I set same random seed value (=0). But the loss graphs are slightly different.

I used same code to test and use cuda version for pytorch as 11.x (1.7.1-cuda11.0, 1.8.0&1.9.0-cuda11.1, 1.11.0-cuda11.3)

Base docker image for testing is cuda11.3-ubuntu 18.04.

I tried to find some differences between 1.7.1 and 1.11.0 but I could not find any significant differences between them…

Is there any possible solution or any advise to solve this problem?

Samuel_Bachorik · April 7, 2022, 11:38am

Hi, I am not sure what your network architecture is but in my opinion, maybe if you are not using any weight initialization for your layers then from version to version there may be other basic weights in layers. Also some other functions can be improved.

mf-giwoong-lee · April 7, 2022, 11:51pm

I used xavier_uniform, xavier_normal in custom attention layer and reset_parameter function in pre-defined pytorch layers e.g: nn.Linear, nn.LayerNorm, nn.Dropout.

Your answer is related to reset_parameter function in torch layers.

Thanks to reply my question. I try it!

Also if some guys have a solution or advise, then please reply your answer!

mxahan · April 8, 2022, 3:59am

I was just wondering if you have tried the seed control as discussed here.

mf-giwoong-lee · April 8, 2022, 4:59am

I just used torch.manual_seed, random.seed, np.random.seed, torch.backends.cudnn.deterministic = True, torch.backends.cudnn.benchmark = False.

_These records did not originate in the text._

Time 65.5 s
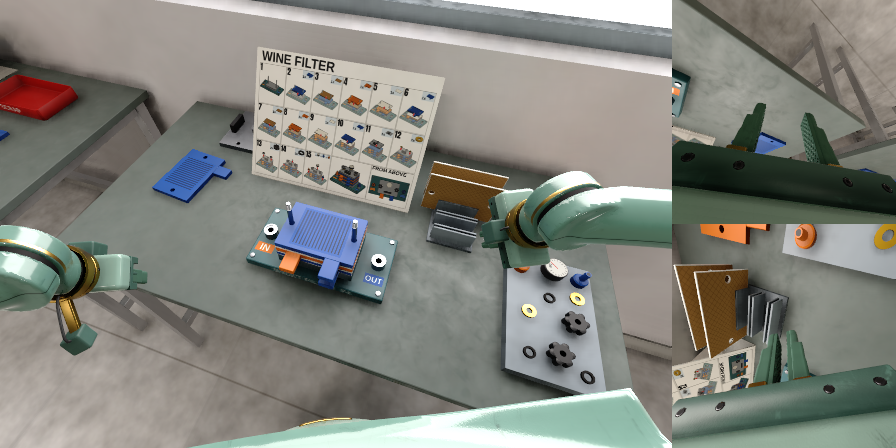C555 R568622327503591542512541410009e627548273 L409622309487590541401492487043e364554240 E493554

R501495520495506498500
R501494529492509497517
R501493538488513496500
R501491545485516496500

Your link describes additional methods for reproducibility.

Thanks! I will try it!

mf-giwoong-lee · April 11, 2022, 3:56am

I have not gotten a meaningful solution…

I guess that cuda versions of each pytorch version are different so the models are trained in slightly different manner.

I want more advise or possible solutions nowadays…

InnovArul · April 11, 2022, 4:03am

Completely reproducible results are not guaranteed across PyTorch releases, individual commits, or different platforms. Furthermore, results may not be reproducible between CPU and GPU executions, even when using identical seeds.

There are numerous factors affecting reproducibility.
What about the quantitative results in terms of accuracy?
You haven’t talked about it. Can you pl. share if they are more or less equal?

mf-giwoong-lee · April 11, 2022, 4:26am

Your saying is that if I train models in same machine environment (like same CPU and GPU), then completely reproducible results are not guaranteed across PyTorch releases?

This is validation result (validation RMSE)

mf-giwoong-lee · April 11, 2022, 4:27am

This is validation loss.

InnovArul · April 11, 2022, 4:39am

There are two points:

Reproducibility between different PyTorch releases, individual commits, or different platforms is not guaranteed regardless of the same CPU/GPU usage.
If you run the same code in CPU mode vs. GPU mode, still the reproducibility is not guaranteed.

You can verify if the quantitative results are close enough (RMSE, Accuracy, mAP, F1 score etc.,) in all the versions.